Jean-Pierre Ronfard – Les Mots : Mordre à la leçon
Ils prêtent une forme et des sons aux pensées et aux émotions; on peut jouer, rêver avec eux, convaincre. JEAN-PIERRE RONFARD, avec ses camarades du Nouveau Théâtre Expérimental, leur fait fête, dans Les Mots.
«Tout a commencé de façon un peu inconsciente», raconte Jean-Pierre Ronfard au sujet des «études théâtrales», série dans laquelle s’inscrit la pièce Les Mots. Cette idée «vient des origines de la compagnie qui se réclamait, avec pompe et en rigolant, de l’Introduction à la médecine expérimentale de Claude Bernard. Rien que ça!… Nous voulions créer des "objets théâtraux" – pas des spectacles! – qui étudieraient les composantes de la représentation théâtrale…» se rappelle le directeur artistique.
Après des spectacles consacrés aux objets – «on raconte une histoire à partir d’objets, sans comédiens» -, à la voix – «comment se fait-il que certaines voix nous touchent plus que d’autres?» -, à la lumière – «anecdote amusante: on a monté Lumière au moment du verglas…» -, ce sont les mots qui deviennent objet d’étude, et sujet d’une pièce.
«Que sont les mots? Pas la phrase, pas la parole: les mots?» De cette interrogation est né un spectacle d’une grande simplicité, conçu par deux amoureux des mots, Jean-Pierre Ronfard et Sylvie Daigle, graphiste de la compagnie. «Au fond, on aurait pu écrire un article théorique; mais pour nous, gens de théâtre, c’est plus intéressant de créer une scène», réfléchit Ronfard, également auteur et metteur en scène de la pièce.
Les Mots est une pièce «délibérément didactique», confie-t-il, jusque dans l’affabulation et la facture du spectacle. L’environnement scénique représente une salle de classe: pupitres, tribune, tableau noir. «Aucun artifice théâtral», précise Ronfard, si ce n’est du bouquet de mots calligraphiés sur les murs et plancher par Sylvie Daigle, qui a conçu l’environnement visuel. Dans cet espace, les spectateurs se mêlent aux acteurs à l’occasion… d’une dictée. À cet exercice s’enchaînent, avec poésie et humour, dérapages et exposés du professeur passionné de mots, incarné par Ronfard lui-même, et tableaux joués par ses complices – Martin Dion, Emmanuelle Jimenez, Danièle Panneton, Marie-Josée Picard, Macel Pomerlo -, élèves dispersés dans la «classe».

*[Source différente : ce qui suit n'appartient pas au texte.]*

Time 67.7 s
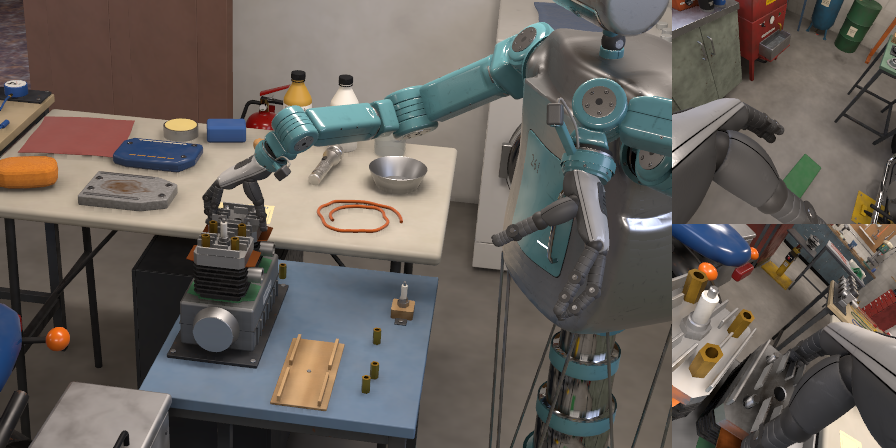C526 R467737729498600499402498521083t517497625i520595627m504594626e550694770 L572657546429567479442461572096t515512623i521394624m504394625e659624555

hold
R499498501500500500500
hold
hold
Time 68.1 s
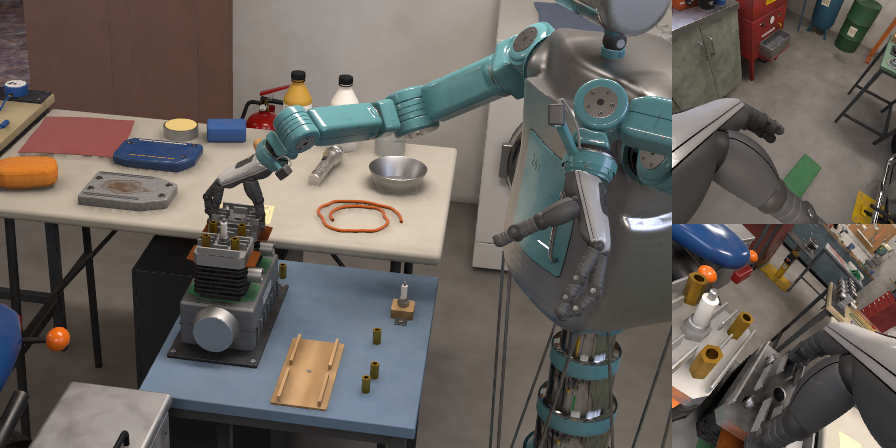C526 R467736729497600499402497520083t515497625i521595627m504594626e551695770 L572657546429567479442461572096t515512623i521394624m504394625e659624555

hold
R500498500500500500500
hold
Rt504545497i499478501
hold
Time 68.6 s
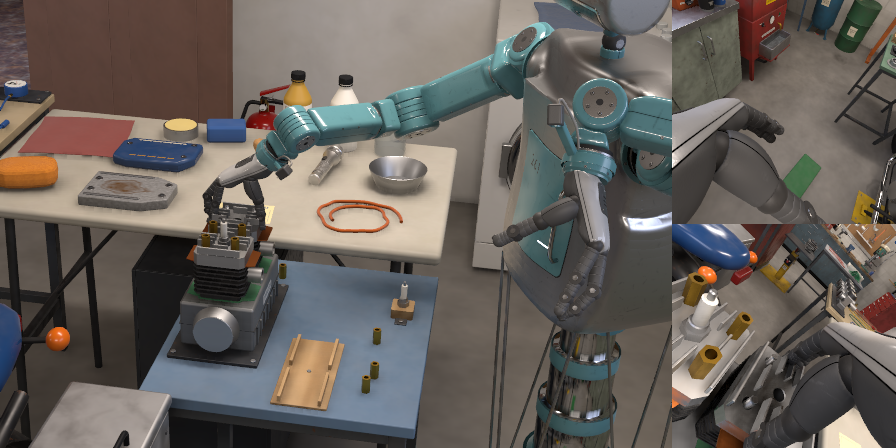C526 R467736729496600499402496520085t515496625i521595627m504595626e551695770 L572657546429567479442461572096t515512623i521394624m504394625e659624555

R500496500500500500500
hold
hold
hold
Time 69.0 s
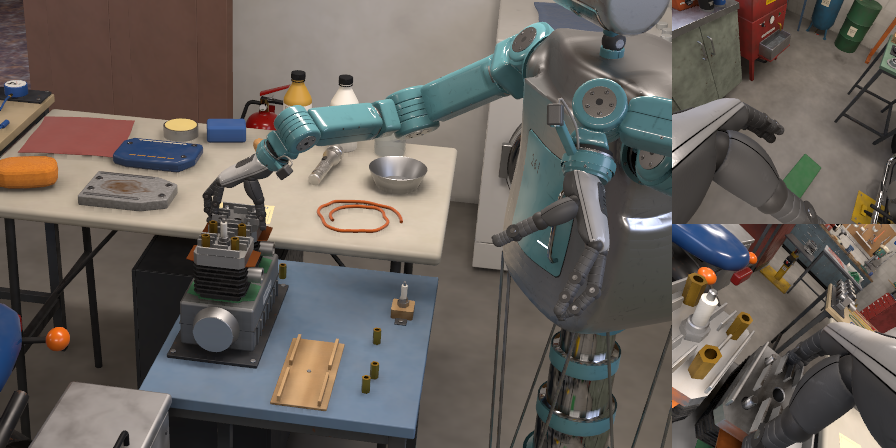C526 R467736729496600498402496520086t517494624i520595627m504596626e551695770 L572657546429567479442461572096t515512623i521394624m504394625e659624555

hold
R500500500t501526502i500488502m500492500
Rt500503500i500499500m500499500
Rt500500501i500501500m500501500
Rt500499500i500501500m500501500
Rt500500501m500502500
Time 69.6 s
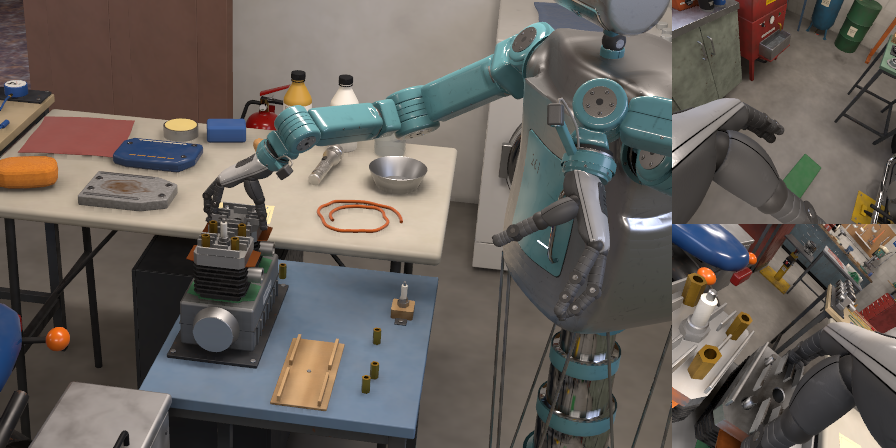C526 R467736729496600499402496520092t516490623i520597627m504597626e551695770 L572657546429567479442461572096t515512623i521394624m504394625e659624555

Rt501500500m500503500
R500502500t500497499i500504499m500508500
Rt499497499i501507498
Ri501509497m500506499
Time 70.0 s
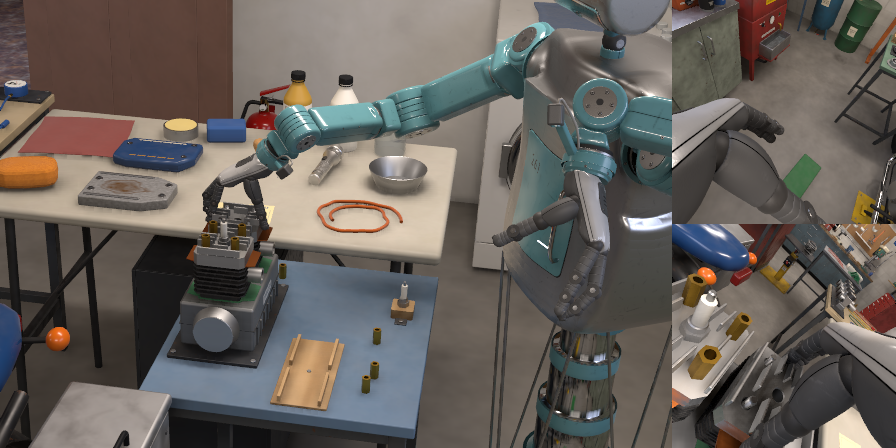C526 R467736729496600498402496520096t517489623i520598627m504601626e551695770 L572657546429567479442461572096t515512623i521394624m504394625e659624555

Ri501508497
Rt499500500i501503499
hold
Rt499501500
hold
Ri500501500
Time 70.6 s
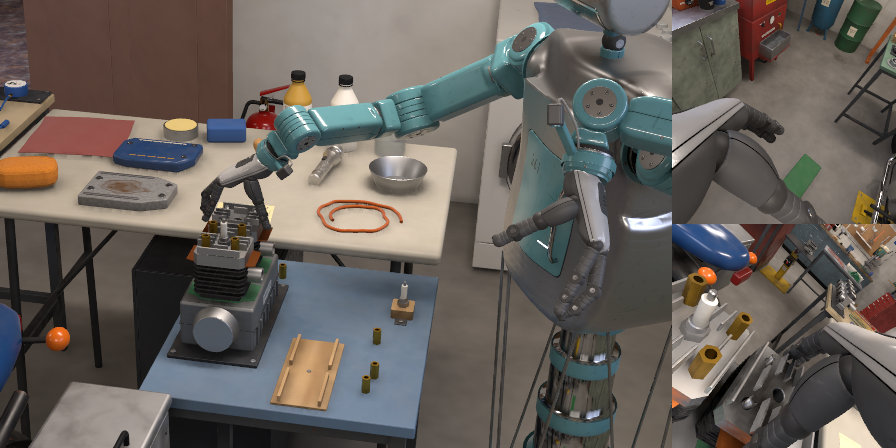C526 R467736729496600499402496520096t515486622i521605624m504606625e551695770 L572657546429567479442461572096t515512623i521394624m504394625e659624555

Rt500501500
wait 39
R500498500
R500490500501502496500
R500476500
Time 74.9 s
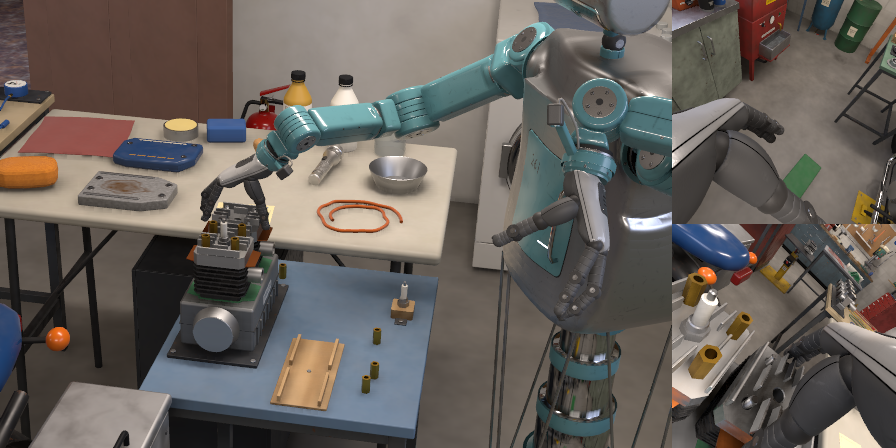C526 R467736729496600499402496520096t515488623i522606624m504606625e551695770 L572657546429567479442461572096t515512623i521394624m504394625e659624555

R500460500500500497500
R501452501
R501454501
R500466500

Après deux séries de représentations à Montréal, le succès de la pièce ne s’est pas démenti, et précède la venue du spectacle au Carrefour international de théâtre de Québec. «\C’est quand même une surprise de voir que le public aime autant. Avouons que le cadre est tout de même… désespérant!», ajoute Ronfard en riant. «Mais on prend plaisir à apprendre. Et la vérité, c’est que nous aimons les mots. Que nous parvenions à traduire cette passion, ça touche les gens.»
Inquiet du traitement souvent infligé à notre langue, le «professeur» Ronfard? «L’inquiétude, je laisse ça à d’autres: ce n’est pas mon genre, réplique-t-il. En revanche, je ressens une véritable rage contre les gens qui ne veulent pas apprendre, qui emploient mal les mots.» Quels devoirs et leçons suggère-t-il pour y remédier? «Une langue, ça doit s’apprendre, affirme Jean-Pierre Ronfard. Très simplement, par la fréquentation du dictionnaire, par exemple. On devrait tous abîmer un dictionnaire, au point d’en changer, tous les deux ans…» Et peut-être, de temps en temps… faire une petite dictée?